Investigator Lim sees hope that the EyeArt AI system will be able to screen more patients for diabetic retinopathy and help prevent blindness.

EyeArt is an artificial intelligence system that has been developed and tested to help bridge the gap in screening for diabetic retinopathy. As the numbers of people with diabetes continue to grow, there aren’t enough ophthalmologists and other health care providers to adequately screen for diabetic eye disease.

Jennifer I. Lim, MD, Marion H. Schenk Esq. Chair, Professor of Ophthalmology, and Director of Retina Service at the University of Illinois at Chicago presented the results of a clinical trial of the EyeArt system at the 2019 Association for Research in Vision and Ophthalmology (ARVO) Imaging in the Eye Conference in Vancouver, BC.
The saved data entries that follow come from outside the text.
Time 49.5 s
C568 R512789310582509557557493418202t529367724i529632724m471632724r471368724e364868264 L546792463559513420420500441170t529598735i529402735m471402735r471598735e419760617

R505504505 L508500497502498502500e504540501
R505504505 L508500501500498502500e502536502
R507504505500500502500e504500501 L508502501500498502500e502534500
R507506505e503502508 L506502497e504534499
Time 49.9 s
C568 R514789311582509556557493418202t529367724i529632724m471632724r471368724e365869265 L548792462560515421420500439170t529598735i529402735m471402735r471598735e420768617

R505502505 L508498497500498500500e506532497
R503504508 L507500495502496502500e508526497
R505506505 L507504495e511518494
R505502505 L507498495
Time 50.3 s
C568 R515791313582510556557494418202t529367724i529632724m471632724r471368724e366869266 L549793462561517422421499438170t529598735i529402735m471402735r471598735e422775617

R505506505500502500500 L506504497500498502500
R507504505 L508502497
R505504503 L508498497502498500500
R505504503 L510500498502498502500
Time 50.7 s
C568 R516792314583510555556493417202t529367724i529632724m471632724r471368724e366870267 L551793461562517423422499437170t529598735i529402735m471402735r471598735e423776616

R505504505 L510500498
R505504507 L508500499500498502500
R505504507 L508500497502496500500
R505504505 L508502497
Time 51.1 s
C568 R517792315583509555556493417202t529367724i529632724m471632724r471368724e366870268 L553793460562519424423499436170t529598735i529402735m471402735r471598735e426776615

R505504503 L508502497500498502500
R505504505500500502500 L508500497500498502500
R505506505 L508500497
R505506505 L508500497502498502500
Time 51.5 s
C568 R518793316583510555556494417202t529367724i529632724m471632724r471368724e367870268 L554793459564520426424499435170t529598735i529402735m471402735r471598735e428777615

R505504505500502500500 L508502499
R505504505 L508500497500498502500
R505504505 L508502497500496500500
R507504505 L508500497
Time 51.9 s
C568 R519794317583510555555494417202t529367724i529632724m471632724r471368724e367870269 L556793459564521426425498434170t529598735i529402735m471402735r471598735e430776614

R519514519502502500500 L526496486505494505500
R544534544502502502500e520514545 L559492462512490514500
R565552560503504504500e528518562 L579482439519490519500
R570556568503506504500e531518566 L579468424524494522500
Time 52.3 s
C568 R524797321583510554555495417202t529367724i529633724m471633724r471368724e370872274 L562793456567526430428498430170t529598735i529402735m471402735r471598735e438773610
Lim told MD Magazine® that the EyeArt system has a “great ability to be useful to detect referable DR [diabetic retinopathy] from non-referable DR and what that really means in the practical sense is that the EyeArt system and this artificial intelligence system is useful in order to help triage patients and screen for diabetic retinopathy.”

She added that her hope that EyeArt will contribute to reducing blindness in this population in the future.

In part 1 of the interview, Lim shared about the growing need for diabetic retinopathy screening as the population of patients with diabetes continues to grow worldwide. Part 2 covered how the EyeArt system was trained and then tested in a clinical trial. Lim delved into the results of the clinical trial in part 3.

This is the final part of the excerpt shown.